At baseline (PRE), 1 h following a heavy back squat resistance training session and treatment with EPC or sham (POST1) and 24 h following 3 consecutive days of heavy back squat resistance training session and treatment with EPC or sham and 2 additional, consecutive days of treatment with EPC or sham (POST2) protein expression patterns related to proteolytic signaling were probed. Western blot analysis of protein concentrations in vastus lateralis biopsy samples are presented in panels A) 20S core proteasome protein, B) atrogin-1, C) Ubiquitin (Ub) monomer protein, D) poly-ubiqutinated (poly-Ub) proteins, and E) MuRF-1. Representative images and respective Ponceau images for all proteins are presented in Panel F. Protein expression data are expressed as fold-change from PRE levels (mean ± standard error) and effect sizes for change from PRE are presented as d ± 95% confidence interval. Effect sizes were calculated as mean change from PRE in the EPC group less mean change from PRE in the sham group divided by the pooled standard deviation for each respective time point. Repeated measures MANOVA was performed with PRE values as a covariate and an α ≤ 0.05 required for statistical significance. All statistics were performed using the absolute expression values. Main effects and/or group*time interactions are presented as emphasized p-values. Post-hoc testing for between time point differences (independent of group) and between group differences at the POST1 and POST2 time points were performed using Student’s paired t-tests and an α ≤ 0.025 was required for statistical significance. ϕ, significantly different from sham at same time point.

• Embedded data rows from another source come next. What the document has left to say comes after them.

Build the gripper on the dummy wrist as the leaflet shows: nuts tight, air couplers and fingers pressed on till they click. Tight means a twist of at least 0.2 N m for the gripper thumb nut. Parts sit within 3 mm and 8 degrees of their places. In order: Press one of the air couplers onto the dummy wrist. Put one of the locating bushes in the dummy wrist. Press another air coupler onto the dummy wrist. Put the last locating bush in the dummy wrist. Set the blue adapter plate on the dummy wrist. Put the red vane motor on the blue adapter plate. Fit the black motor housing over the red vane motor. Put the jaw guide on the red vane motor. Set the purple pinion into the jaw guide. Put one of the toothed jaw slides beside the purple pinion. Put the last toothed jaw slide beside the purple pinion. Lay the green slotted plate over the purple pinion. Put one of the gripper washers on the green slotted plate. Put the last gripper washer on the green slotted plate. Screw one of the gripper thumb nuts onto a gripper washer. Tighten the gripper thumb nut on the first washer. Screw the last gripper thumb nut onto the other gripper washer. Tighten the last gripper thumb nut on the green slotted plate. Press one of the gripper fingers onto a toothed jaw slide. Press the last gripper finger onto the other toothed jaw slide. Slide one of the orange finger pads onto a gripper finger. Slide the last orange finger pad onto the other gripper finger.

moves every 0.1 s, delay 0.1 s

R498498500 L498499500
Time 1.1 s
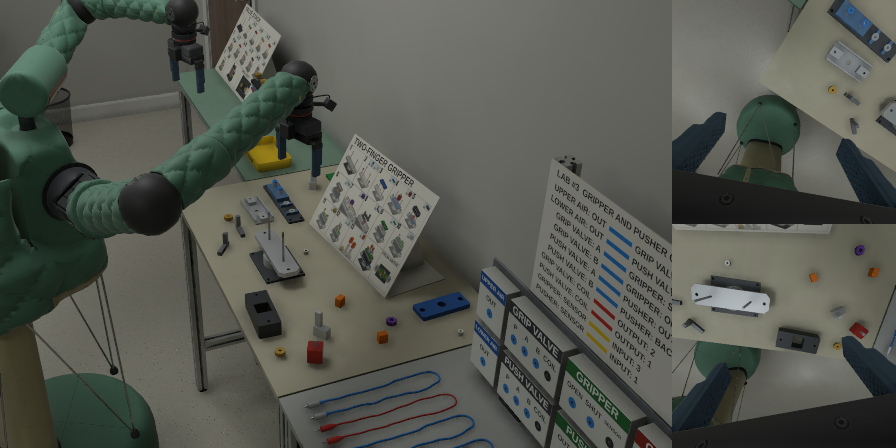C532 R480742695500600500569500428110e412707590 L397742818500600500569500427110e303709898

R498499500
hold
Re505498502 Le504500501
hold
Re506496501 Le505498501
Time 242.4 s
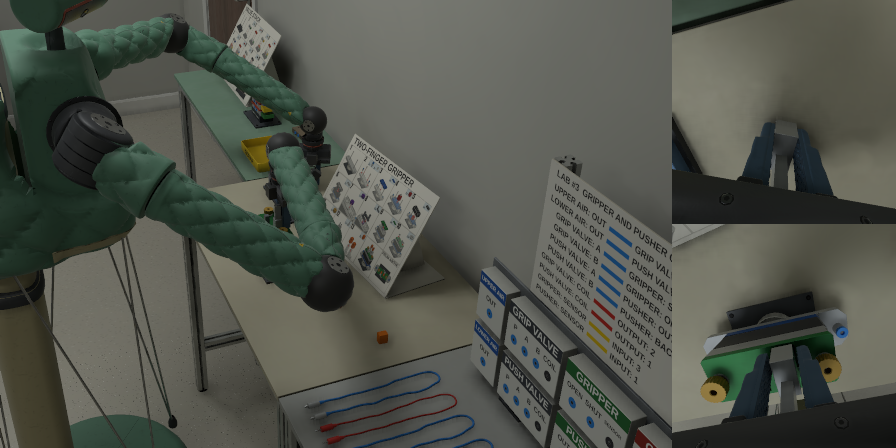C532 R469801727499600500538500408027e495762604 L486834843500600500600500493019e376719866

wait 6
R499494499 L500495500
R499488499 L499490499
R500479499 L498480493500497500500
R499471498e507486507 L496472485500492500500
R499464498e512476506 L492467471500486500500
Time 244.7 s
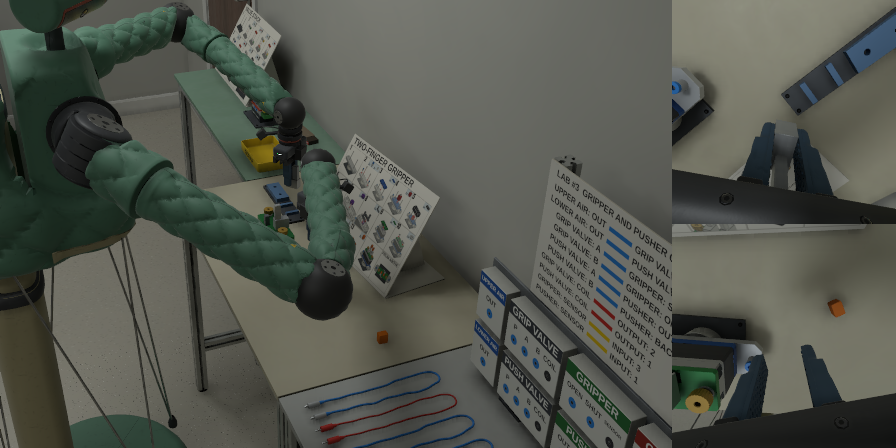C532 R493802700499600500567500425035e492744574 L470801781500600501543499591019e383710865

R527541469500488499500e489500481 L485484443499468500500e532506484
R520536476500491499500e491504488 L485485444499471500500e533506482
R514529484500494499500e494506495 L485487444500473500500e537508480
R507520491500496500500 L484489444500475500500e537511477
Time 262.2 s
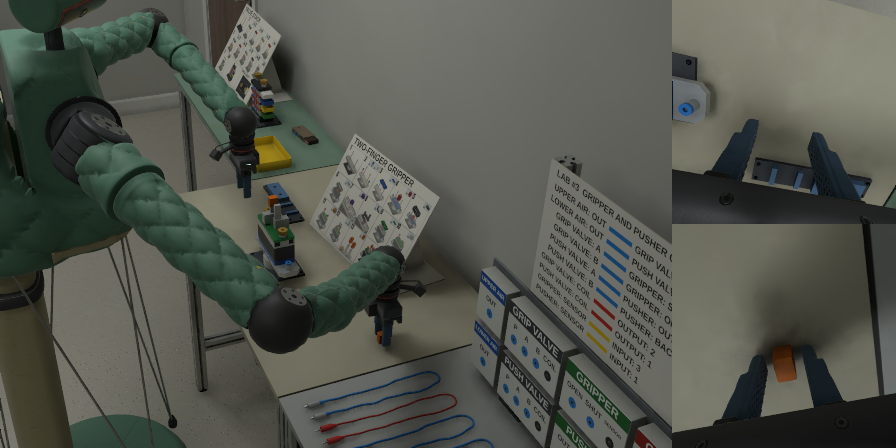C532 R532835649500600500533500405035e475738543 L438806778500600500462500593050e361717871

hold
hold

Fig 7. Protein expression patterns related to inflammatory and oxidative stress signaling.

At baseline (PRE), 1 h following a heavy back squat resistance training session and treatment with EPC or sham (POST1) and 24 h following 3 consecutive days of heavy back squat resistance training session and treatment with EPC or sham and 2 additional, consecutive days of treatment with EPC or sham (POST2). Western blot analysis of protein concentrations in vastus lateralis biopsy samples are presented for A) pan-nuclear factor kappa-light change-enhancer of activated B cells (pan-NF-κB), B) pan-nuclear factor of kappa light polypeptide gene enhancer in B-cells inhibitor, alpha (pan-IκBα), C) catalase, D) superoxide dismutase 2 (SOD2), and E) 4-hydroxynonenal (4HNE). Representative images and respective Ponceau images for all proteins are presented in Panel F. Protein expression data are expressed as fold-change from PRE levels (mean ± standard error) and effect sizes for change from PRE are presented as d ± 95% confidence interval. Effect sizes were calculated as mean change from PRE in the EPC group less mean change from PRE in the sham group divided by the pooled standard deviation for each respective time point. Repeated measures MANOVA was performed with PRE values as a covariate and an α ≤ 0.05 required for statistical significance. All statistics were performed using the absolute expression values. Main effects are presented as emphasized p-values. Post-hoc testing for between time point differences (independent of group) were performed using Student’s paired t-tests and an α ≤ 0.025 was required for statistical significance. *, time point (collapsed across groups) significantly different from PRE.